Avec l’internet et le numérique, « la duplication est beaucoup plus facile et je ne vois pas techniquement comment on peut y mettre fin », souligne M. Boughedir, plaidant pour une approche plus souple.

« La piraterie apparemment est irréversible. C’est pour cela qu’il faut qu’on s’adapte », estime ce pionnier du Fespaco.

Des solutions innovantes comme une taxe sur les DVD vierges servant au piratage sont à l’étude dans certains pays comme la Tunisie ou le Maroc.

« On peut instaurer une taxe de quelques centimes sur la vente de DVD vierges.

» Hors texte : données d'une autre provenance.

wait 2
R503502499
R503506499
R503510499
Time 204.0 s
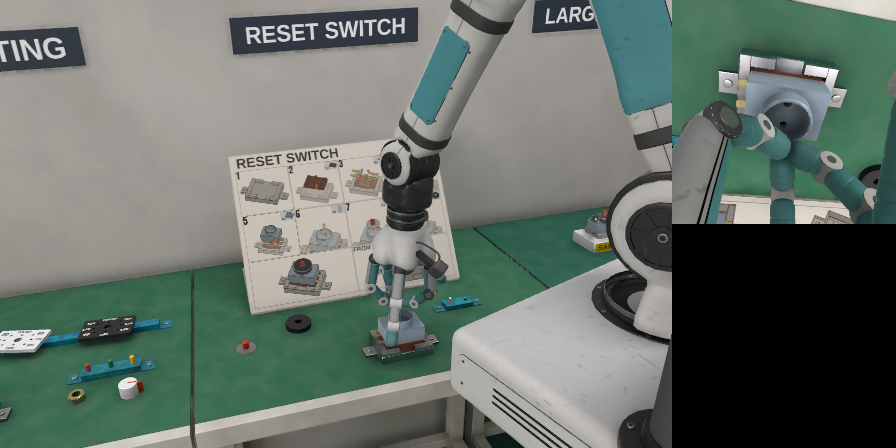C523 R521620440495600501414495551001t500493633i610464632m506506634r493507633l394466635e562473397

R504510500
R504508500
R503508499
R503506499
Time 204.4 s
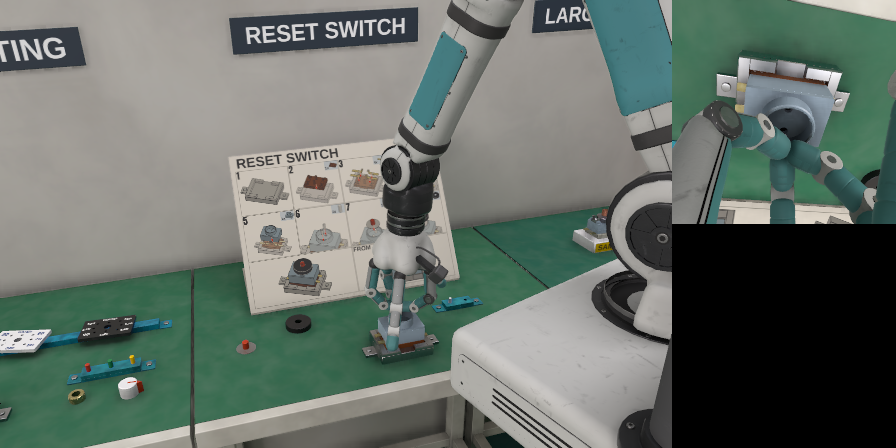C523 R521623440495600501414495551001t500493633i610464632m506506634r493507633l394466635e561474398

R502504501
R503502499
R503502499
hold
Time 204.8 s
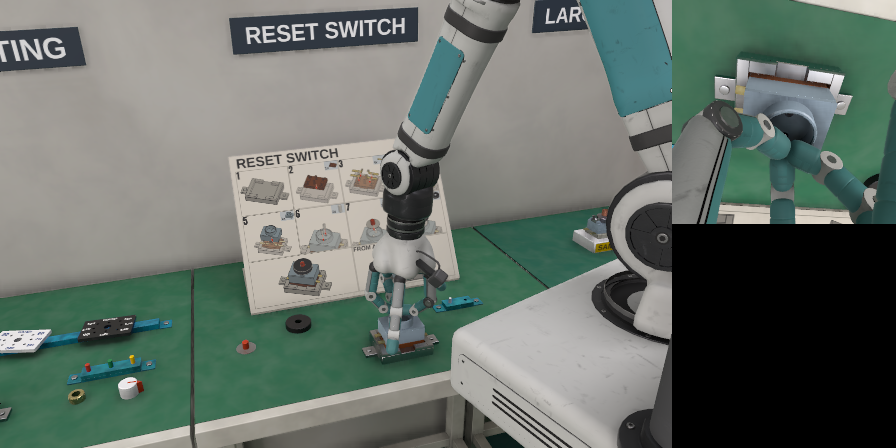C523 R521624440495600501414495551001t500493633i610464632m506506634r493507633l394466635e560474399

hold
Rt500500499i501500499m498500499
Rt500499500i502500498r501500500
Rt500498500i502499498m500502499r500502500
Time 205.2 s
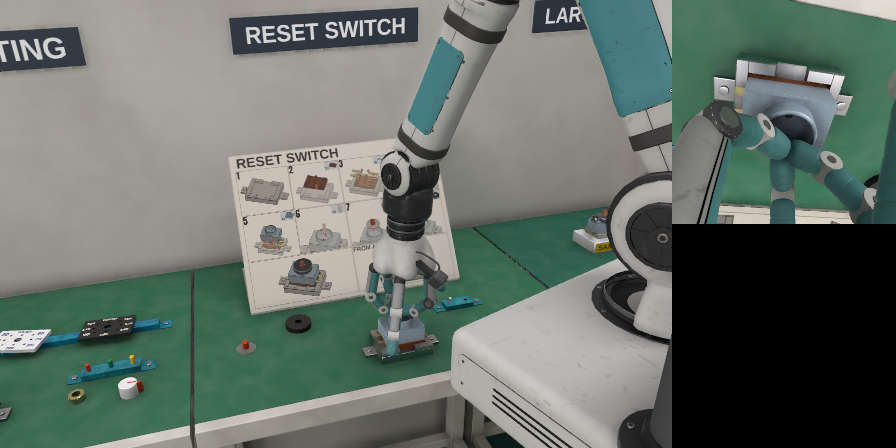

Comme ça, le type qui achète le DVD ne sait pas qu’il contribue à une petite échelle au financement légal du cinéma local », avance M. Boughedir.

On évoque aussi la possibilité de contraindre les télévisions à verser une quote-part de leurs recettes publicitaires à un fonds de développement du cinéma, qui financerait la production de films et téléfilms, comme en France.

« Le distributeur qui fait entrer James Bond dans le pays devrait être obligé de verser quelques centimes pour le cinéma local », juge aussi M. Kobio.

« On ne peut plus dire à l’Etat de donner des subventions mais d’être un organisme régulateur, de faire des lois qui régulent les marchés, créent des vases communicants pour que chaque fois qu’il y a un nouveau mode de diffusion, ceui-ci contribue au financement du cinéma africain », résume M. Boughedir.